Welcome to our first CIO View in the new format. It will be published four times a year following the CIO Day where the global investment platform comes together to determine our strategic views for the next six to 12 months. We will be expanding our views on individual asset classes and our multi-asset strategy. In addition, we will review our strategic and quantitative strategies.
Our most recent CIO Day was overshadowed by the British referendum on European Union (EU) membership. The markets were shocked by the majority’s vote to leave the EU. Although this event is quite extraordinary on its own, the market reaction may be indicative of reaction patterns that could manifest more frequently in the future: 1.) A political event is underestimated by the market causing serious dislocations. 2.) Although stock-market indexes recover quickly, price reactions on a sector level are more divergent and persistent. 3.) Fixed-income markets react as usual: Insecurity leads to anticipating even more accommodative monetary policy.
These observations have been incorporated into our outlook. Although we do expect an accelerated economic recovery in 2017, we also assume political risks to increase and potentially have an impact on capital markets. However, central banks should continue to stand by in order to prevent major dislocations.
This short-term stimulus by central banks does, however, have drawbacks. Price distortions across all asset classes are increasing, ever more investors are venturing into ever riskier asset classes. It is a manifestation of these unusual times that all our price targets and investment ideas are directly tied to central-bank policies. We favor EUR periphery bonds despite low yields because the European Central Bank (ECB) is purchasing these securities. We favor EUR investment-grade bonds despite low yields because the ECB is purchasing these securities. We favor U.S. and EUR dividend papers due to the low interest-rate environment. We favor even Japanese stocks, because the stance of the Bank of Japan’s policy is extremely expansive. And we also favor high-yield bonds, despite higher risks, because they are the only ones paying out a coupon worth mentioning.

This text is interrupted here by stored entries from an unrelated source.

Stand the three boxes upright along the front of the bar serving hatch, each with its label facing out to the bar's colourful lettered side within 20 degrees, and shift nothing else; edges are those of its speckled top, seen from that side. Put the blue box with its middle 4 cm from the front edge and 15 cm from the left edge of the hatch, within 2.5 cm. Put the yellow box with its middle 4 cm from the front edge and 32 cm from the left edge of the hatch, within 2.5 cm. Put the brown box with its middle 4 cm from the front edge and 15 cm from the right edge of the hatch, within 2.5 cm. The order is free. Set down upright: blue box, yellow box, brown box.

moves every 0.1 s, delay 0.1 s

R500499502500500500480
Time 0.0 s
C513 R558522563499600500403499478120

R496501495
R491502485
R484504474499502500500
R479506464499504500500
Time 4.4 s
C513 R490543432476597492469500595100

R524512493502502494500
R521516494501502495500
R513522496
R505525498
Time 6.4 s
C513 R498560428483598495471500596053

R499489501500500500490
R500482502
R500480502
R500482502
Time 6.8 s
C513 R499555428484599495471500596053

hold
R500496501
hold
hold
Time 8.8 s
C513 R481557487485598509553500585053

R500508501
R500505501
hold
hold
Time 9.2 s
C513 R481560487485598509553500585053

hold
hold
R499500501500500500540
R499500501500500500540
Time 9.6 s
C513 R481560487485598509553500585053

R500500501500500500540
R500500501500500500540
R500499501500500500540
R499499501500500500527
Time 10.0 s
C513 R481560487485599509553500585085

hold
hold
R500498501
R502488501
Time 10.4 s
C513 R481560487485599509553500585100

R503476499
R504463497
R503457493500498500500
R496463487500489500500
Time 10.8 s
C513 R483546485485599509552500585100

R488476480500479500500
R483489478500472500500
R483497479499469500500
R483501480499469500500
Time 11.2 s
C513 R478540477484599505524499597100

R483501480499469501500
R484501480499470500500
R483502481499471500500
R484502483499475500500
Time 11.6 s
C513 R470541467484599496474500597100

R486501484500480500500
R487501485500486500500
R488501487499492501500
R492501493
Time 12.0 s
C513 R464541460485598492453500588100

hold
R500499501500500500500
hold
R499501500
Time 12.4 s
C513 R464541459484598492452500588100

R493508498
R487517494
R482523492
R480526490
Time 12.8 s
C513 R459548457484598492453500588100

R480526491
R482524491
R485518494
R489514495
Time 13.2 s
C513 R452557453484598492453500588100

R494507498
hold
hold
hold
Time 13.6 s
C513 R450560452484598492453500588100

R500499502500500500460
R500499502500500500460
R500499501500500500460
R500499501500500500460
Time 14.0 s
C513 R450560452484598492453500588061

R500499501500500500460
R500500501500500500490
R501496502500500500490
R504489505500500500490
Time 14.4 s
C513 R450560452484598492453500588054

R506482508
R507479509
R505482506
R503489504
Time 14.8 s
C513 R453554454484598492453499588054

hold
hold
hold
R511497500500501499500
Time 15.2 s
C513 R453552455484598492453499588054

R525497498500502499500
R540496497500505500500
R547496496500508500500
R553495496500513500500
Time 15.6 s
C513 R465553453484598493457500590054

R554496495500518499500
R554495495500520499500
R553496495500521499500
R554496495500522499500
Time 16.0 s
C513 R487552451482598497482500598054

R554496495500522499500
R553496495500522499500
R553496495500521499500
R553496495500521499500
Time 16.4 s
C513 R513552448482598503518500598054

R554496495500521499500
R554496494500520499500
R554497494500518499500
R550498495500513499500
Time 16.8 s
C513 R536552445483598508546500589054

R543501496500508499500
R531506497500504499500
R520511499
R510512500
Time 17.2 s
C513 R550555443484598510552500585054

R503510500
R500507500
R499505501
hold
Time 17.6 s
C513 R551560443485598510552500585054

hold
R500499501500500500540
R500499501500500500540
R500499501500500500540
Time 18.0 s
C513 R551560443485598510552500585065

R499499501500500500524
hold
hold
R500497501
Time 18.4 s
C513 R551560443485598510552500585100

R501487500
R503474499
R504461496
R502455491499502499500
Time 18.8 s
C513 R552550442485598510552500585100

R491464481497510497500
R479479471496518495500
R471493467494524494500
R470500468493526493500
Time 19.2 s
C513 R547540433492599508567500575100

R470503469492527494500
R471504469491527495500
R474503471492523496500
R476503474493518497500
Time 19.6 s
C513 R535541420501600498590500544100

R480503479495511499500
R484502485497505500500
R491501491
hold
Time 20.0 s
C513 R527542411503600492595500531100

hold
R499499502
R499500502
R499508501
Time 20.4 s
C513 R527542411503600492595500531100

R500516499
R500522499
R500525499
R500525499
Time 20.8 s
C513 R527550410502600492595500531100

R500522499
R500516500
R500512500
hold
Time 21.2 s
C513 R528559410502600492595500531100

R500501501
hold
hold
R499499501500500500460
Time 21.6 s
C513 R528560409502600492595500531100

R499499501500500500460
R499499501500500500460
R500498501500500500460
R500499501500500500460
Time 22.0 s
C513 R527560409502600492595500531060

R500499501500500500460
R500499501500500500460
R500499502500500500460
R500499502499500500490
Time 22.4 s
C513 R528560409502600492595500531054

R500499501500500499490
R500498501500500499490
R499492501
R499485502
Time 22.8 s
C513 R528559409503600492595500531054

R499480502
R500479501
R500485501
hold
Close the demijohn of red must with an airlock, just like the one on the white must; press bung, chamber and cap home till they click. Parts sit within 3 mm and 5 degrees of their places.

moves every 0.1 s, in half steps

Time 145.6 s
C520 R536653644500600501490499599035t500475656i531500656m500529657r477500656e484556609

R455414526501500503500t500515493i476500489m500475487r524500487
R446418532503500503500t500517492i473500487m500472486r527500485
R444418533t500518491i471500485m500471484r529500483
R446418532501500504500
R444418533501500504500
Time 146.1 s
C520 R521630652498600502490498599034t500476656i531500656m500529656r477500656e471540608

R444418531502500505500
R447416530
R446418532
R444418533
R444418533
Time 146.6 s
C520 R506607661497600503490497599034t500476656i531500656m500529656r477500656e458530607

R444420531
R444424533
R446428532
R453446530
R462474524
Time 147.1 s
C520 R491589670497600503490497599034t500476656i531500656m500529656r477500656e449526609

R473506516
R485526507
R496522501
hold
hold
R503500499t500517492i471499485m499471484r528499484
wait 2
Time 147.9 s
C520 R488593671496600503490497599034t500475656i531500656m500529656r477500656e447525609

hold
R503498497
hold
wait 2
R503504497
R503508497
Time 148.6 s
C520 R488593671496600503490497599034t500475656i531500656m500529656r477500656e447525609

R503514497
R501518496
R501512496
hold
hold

So we continue to rely on central banks: Whether they are the only ones to blame for low interest rates – U.S. treasury yields have been falling for almost thirty years – or whether concerns about structural changes in industrialized countries are also playing a role. For it does not really change the fact that our asset allocation and market views are firmly based on the assumption that we will not witness a rate-tightening cycle that deserves the name, in the traditional sense. This has led to the truly absurd situation that neither investors nor debtors can afford higher interest rates.